Tradeshift’s Analyst Day: Platform and Competitive Context

I’m blogging from TradeShift’s analyst day today from NYC. Pierre Mitchell and I are here to get a better handle on what an e-invoicing/network vendor with much larger ambitions to create a new sector, not just compete and win in an existing one. Tradeshift, with its solution and in its overall approach to connecting trading partners, points to itself as the only “platform” that sits between companies in the P2P market.

This isn’t entirely accurate, depending on how you want to sematically argue platform context, but it largely is (we won’t go there today, other than to note that both Rearden and Intenda are also true “platform” vendors in the broader procurement space too). But we do see this notion of a platform going beyond basic supplier enablement and connectivity to encompass the potential for multi-tier users (serving as both buyers and suppliers) combined with the ability to drive Facebook-like embedded apps has some seriously strong potential.

Add a service-oriented-architecture that can allow for simplified plug-and-play across third-party applications and platforms (such a Intuit’s QuickBooks) and the power of a network business model begins to come into focus. Yet Tradeshift is not alone in this vision. We think the next generation of the Ariba Supplier Network (built on HANA) combining elements of SAP Supplier InfoNet and a similar vision to Tradeshift will be fascinating to watch in the platform market.
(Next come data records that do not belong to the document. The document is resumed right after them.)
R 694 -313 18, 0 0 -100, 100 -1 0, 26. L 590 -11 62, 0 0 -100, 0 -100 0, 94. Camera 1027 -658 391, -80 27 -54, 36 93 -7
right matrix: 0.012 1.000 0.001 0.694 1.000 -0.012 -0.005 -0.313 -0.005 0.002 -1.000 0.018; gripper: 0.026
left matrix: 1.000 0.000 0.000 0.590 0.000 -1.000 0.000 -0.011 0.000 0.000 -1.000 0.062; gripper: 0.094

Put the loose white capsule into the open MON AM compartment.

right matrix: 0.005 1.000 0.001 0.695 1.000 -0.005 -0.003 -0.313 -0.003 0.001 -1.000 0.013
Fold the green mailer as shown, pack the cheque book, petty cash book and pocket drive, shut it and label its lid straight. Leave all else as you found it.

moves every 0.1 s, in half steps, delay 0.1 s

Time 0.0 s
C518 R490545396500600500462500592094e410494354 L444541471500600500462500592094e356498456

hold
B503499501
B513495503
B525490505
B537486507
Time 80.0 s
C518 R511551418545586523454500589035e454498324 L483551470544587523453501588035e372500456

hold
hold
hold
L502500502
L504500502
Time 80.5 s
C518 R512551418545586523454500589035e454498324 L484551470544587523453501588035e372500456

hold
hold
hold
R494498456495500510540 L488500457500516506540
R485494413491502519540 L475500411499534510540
But the question is not just who will get there first – and at what scale. Tradeshift thinks having a head start is key, and there’s some sound logic there. But MySpace was left in the dust by Facebook (and so was Yahoo, by Google). Moreover, companies are choosing e-invoicing solutions not just for connectivity and supplier enablement, but also for other reasons, such as complicated VAT compliance requirements in Latin America and elsewhere.
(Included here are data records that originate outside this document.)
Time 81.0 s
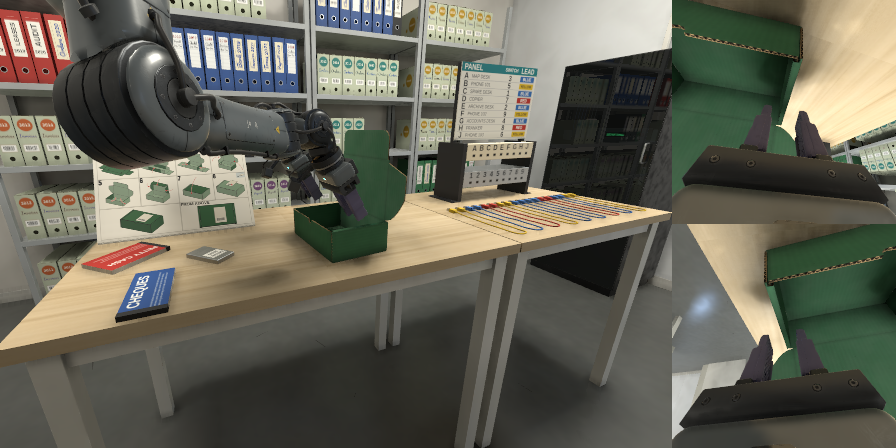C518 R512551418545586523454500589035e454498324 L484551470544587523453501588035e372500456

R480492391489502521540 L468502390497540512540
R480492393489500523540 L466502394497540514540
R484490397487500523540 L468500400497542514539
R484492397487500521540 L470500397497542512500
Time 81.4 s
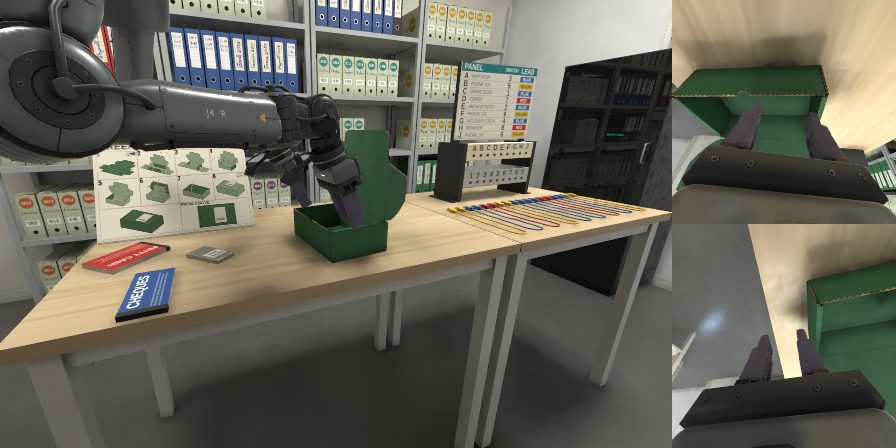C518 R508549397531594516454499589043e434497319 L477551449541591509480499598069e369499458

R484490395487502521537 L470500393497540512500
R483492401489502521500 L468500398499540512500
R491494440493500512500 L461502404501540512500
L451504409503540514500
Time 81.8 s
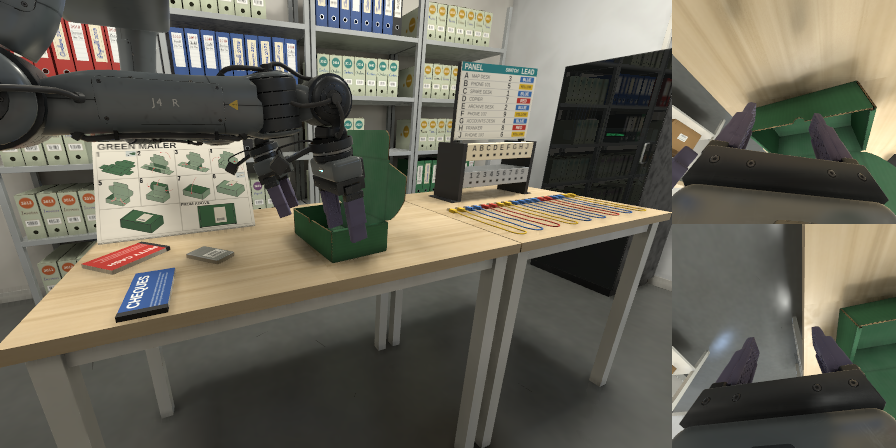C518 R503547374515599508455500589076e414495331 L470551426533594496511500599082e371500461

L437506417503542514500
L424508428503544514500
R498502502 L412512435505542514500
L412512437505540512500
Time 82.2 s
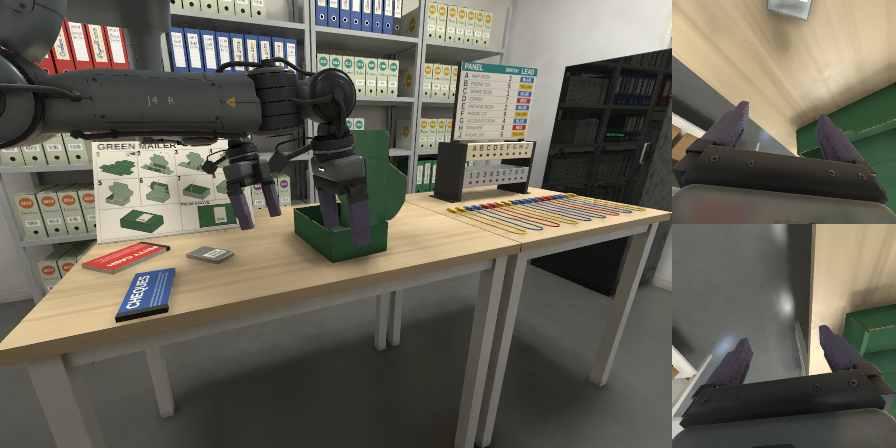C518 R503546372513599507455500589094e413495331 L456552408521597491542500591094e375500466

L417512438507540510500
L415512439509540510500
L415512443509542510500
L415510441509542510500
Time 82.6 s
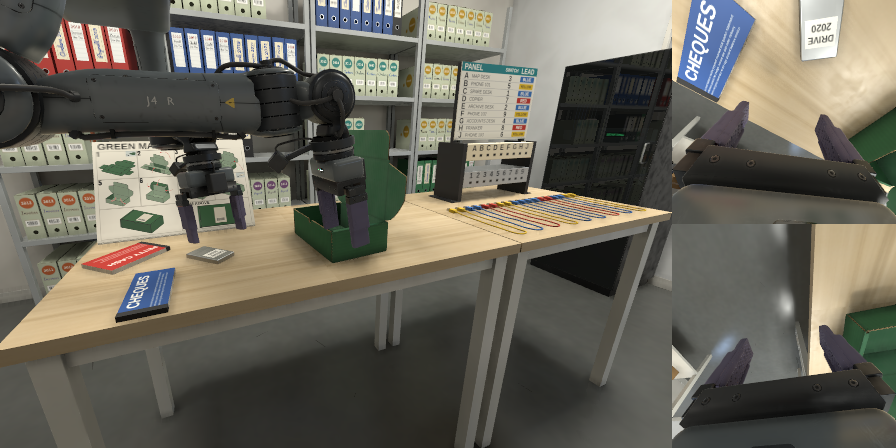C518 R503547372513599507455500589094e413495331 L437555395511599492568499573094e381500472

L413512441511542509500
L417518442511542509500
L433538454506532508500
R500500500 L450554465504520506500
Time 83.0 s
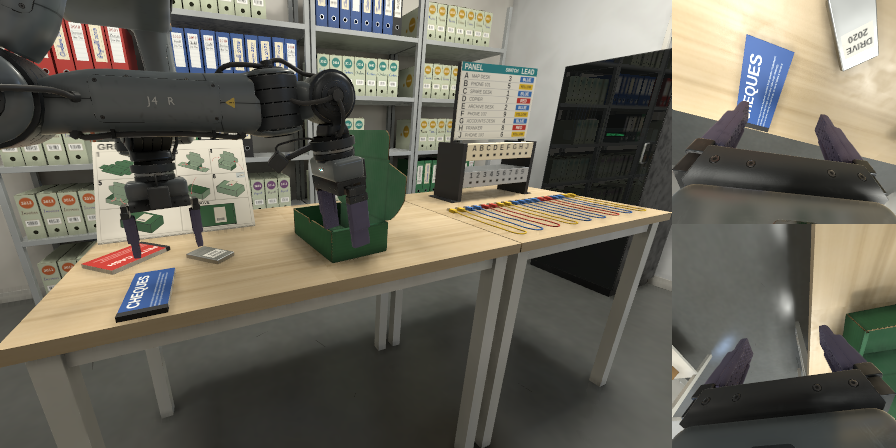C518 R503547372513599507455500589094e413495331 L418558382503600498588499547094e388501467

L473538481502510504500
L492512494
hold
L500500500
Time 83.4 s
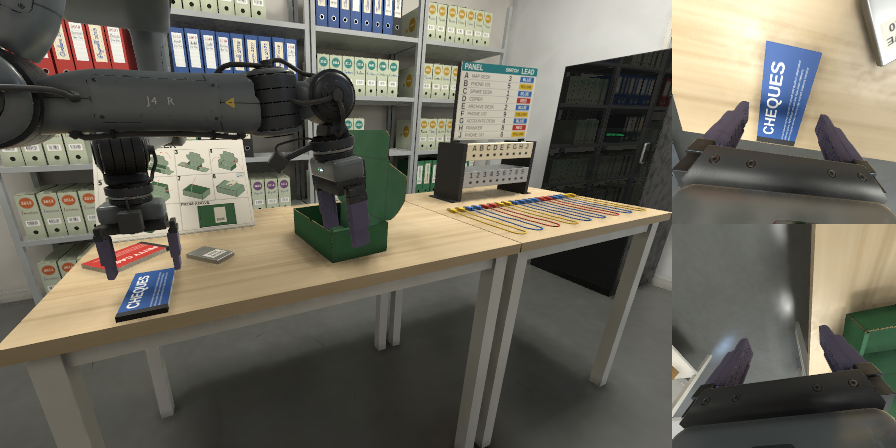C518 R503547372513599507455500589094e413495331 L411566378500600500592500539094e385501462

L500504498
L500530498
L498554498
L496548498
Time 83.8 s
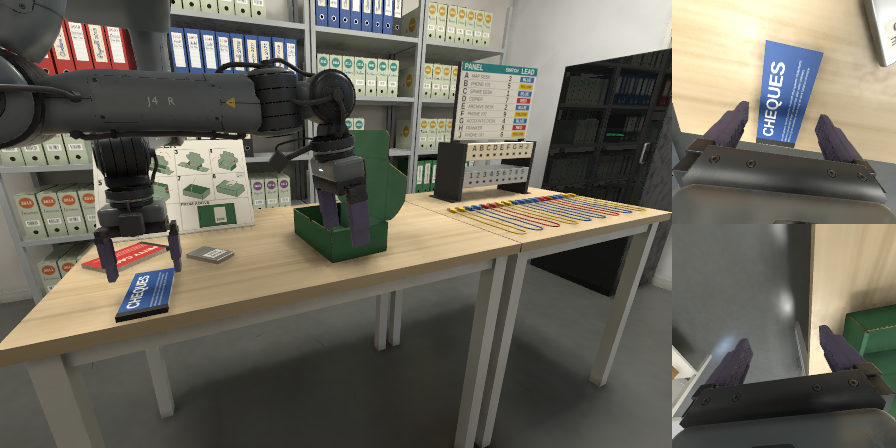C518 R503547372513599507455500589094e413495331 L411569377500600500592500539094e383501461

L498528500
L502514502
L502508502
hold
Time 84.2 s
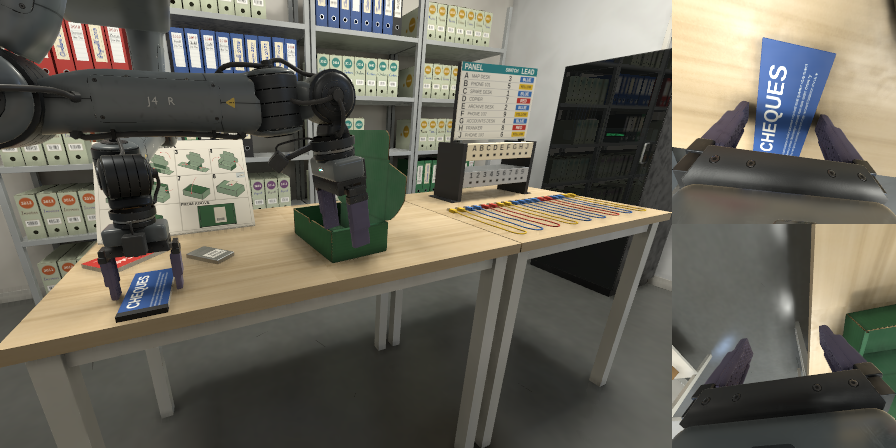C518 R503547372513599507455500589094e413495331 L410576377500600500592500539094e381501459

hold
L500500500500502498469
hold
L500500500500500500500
Stay tuned as we cover the key themes all day and the rest of the week. Tradeshift’s opinionated CEO Christian Lanng is kicking things off, delivering a talk that promises to “focus on the changing landscape of enterprise software and … the platform era of B2B computing.” We’ll also hear about the latest Intuit/QuickBooks partnership and from a customer (to be named) that recently selected Tradeshift.

We’ll avoid drinking the platform Kool-Aid and balance our coverage with the realties of e-invoicing, supplier network, and broader P2P street fighting that is still categorizing nearly all of the deals at the moment – rather than the broader view of what platforms mean (and don’t) for customers and business partners across networks.